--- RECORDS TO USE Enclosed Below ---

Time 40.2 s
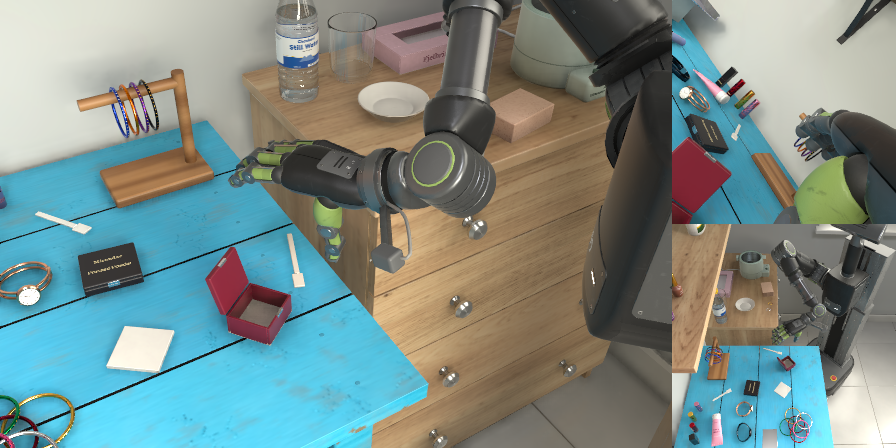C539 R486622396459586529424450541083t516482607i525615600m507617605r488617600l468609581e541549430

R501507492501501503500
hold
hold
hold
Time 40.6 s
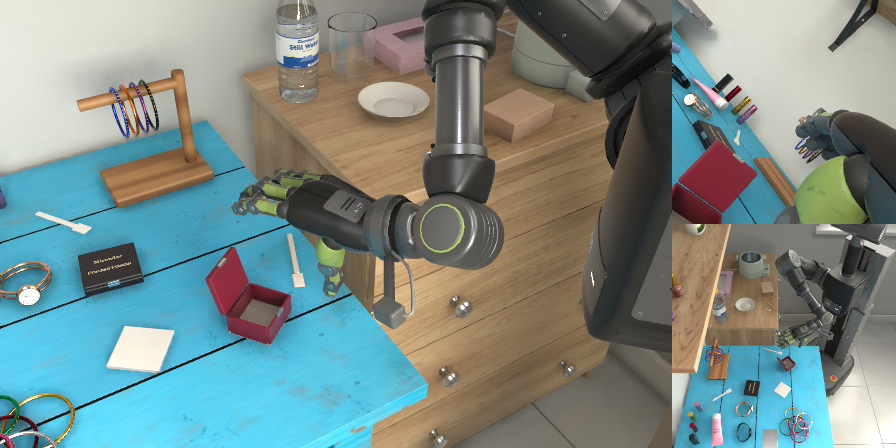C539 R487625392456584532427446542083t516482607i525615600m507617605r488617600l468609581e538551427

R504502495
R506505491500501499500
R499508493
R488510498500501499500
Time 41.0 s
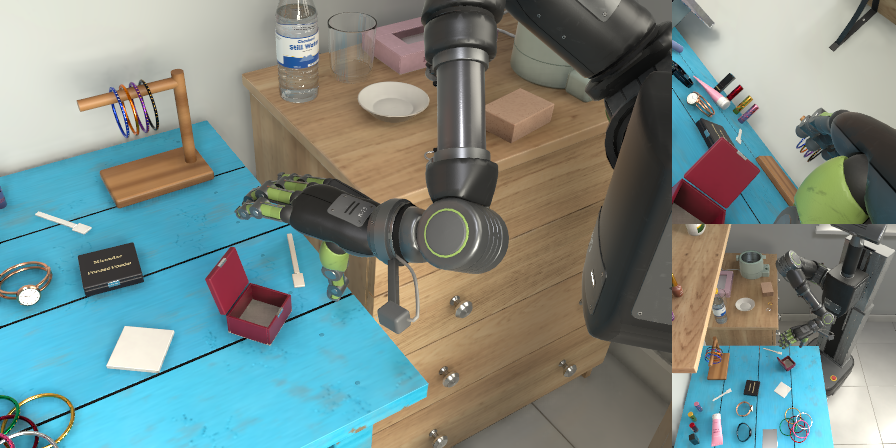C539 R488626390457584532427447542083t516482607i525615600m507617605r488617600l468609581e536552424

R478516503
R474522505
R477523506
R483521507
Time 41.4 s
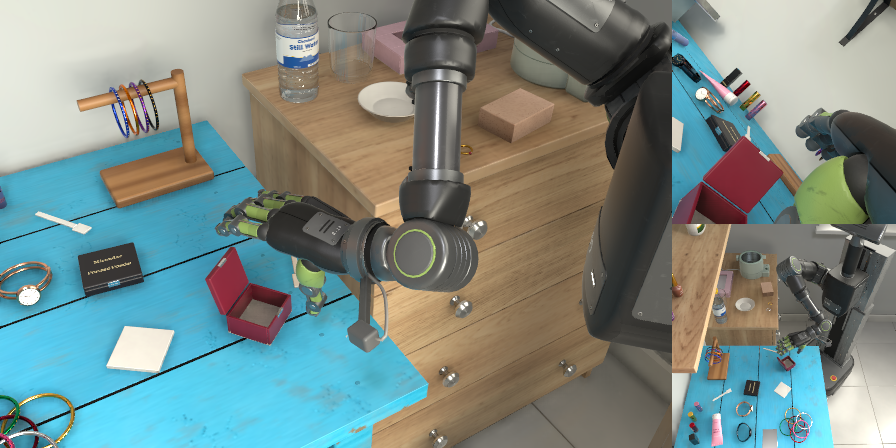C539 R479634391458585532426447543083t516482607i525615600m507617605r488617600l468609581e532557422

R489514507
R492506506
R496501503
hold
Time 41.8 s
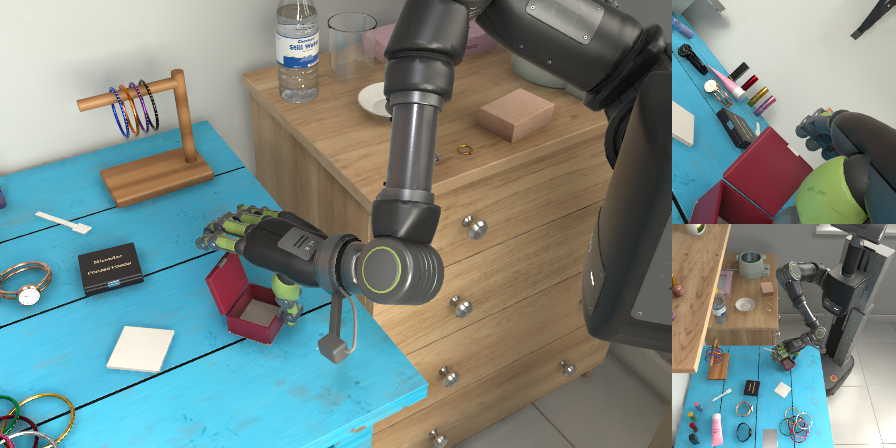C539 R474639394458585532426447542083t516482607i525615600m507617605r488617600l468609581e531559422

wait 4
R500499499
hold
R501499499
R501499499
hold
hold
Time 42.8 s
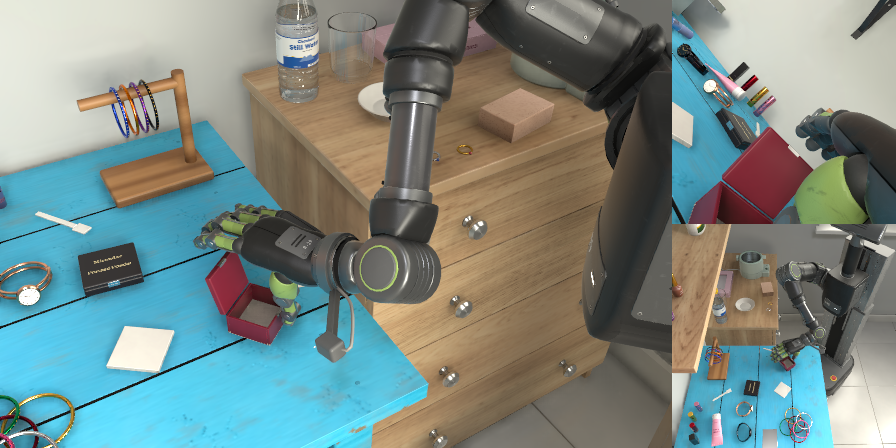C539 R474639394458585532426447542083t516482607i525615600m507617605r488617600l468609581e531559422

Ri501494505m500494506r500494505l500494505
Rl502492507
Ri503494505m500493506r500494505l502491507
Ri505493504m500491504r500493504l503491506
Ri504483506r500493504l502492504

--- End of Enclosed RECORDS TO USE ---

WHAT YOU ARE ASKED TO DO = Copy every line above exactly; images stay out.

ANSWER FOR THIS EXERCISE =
Time 40.2 s
C539 R486622396459586529424450541083t516482607i525615600m507617605r488617600l468609581e541549430

R501507492501501503500
hold
hold
hold
Time 40.6 s
C539 R487625392456584532427446542083t516482607i525615600m507617605r488617600l468609581e538551427

R504502495
R506505491500501499500
R499508493
R488510498500501499500
Time 41.0 s
C539 R488626390457584532427447542083t516482607i525615600m507617605r488617600l468609581e536552424

R478516503
R474522505
R477523506
R483521507
Time 41.4 s
C539 R479634391458585532426447543083t516482607i525615600m507617605r488617600l468609581e532557422

R489514507
R492506506
R496501503
hold
Time 41.8 s
C539 R474639394458585532426447542083t516482607i525615600m507617605r488617600l468609581e531559422

wait 4
R500499499
hold
R501499499
R501499499
hold
hold
Time 42.8 s
C539 R474639394458585532426447542083t516482607i525615600m507617605r488617600l468609581e531559422

Ri501494505m500494506r500494505l500494505
Rl502492507
Ri503494505m500493506r500494505l502491507
Ri505493504m500491504r500493504l503491506
Ri504483506r500493504l502492504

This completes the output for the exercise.